REACTOR COOLANT SYSTEM BRANCH LINE PIPE BREAK ANALYSIS FOR SHIN-KORI UNITS 3&4
Shin-Kori Units 3&4 (SKN 3&4) are the first APR1400 (Advanced Power Reactor 1400 MWe) nuclear power plants being under construction in Korea. The capacity and size of main components in the APR1400 nuclear steam supply system have been increased from the OPR1000 (Optimized Power Reactor 1000 MWe) which is the reference plant in operation. Especially, the increased pipe size of the main steam and the economizer feedwater lines cause more severe excitations such as the nozzle thrust, jet impingement, and nozzle reactions when those lines are postulated to break at terminal ends or intermediate locations.
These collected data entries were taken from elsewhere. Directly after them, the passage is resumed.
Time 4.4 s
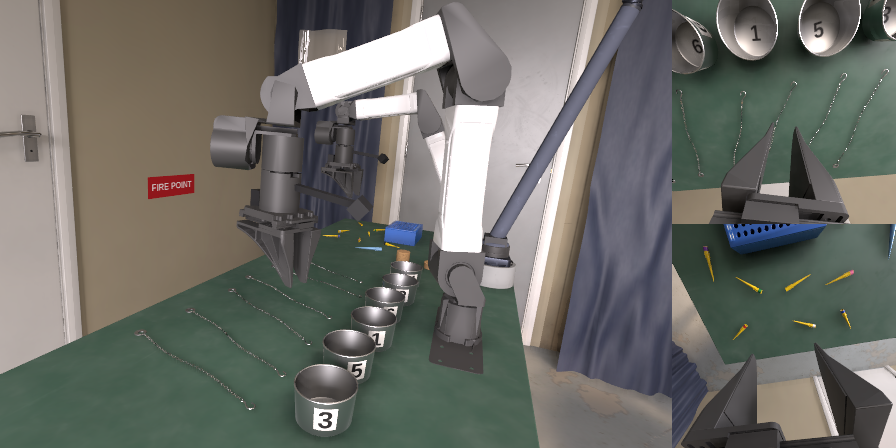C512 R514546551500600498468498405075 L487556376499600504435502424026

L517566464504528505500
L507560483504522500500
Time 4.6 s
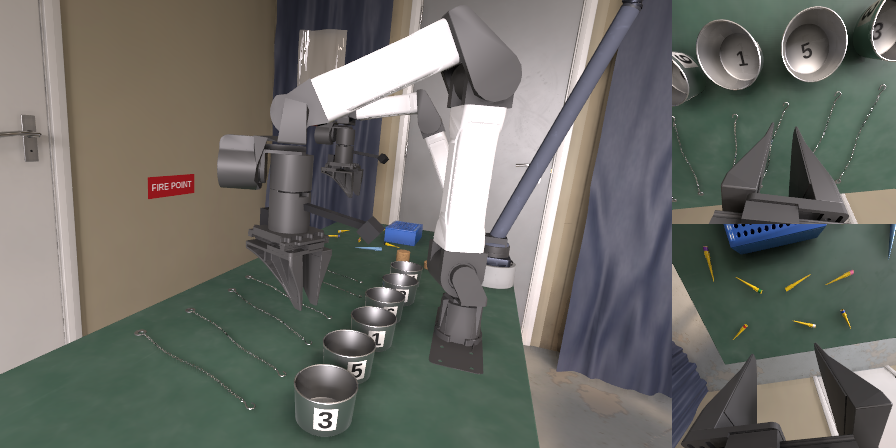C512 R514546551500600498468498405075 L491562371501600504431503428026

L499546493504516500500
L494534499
In this paper, the major mechanical effects on the Reactor Coolant System (RCS) due to the branch line pipe breaks for SKN 3&4 are investigated; the support loads of the reactor vessel, steam generators, reactor coolant pumps are evaluated. In this investigation, the RCS is modeled using 3-dimensional lumped mass and beam elements, and the non-linear time-history structural analyses are performed. The analysis results show that the RCS dynamic responses are governed by the main steam line breaks and feedwater economizer line breaks.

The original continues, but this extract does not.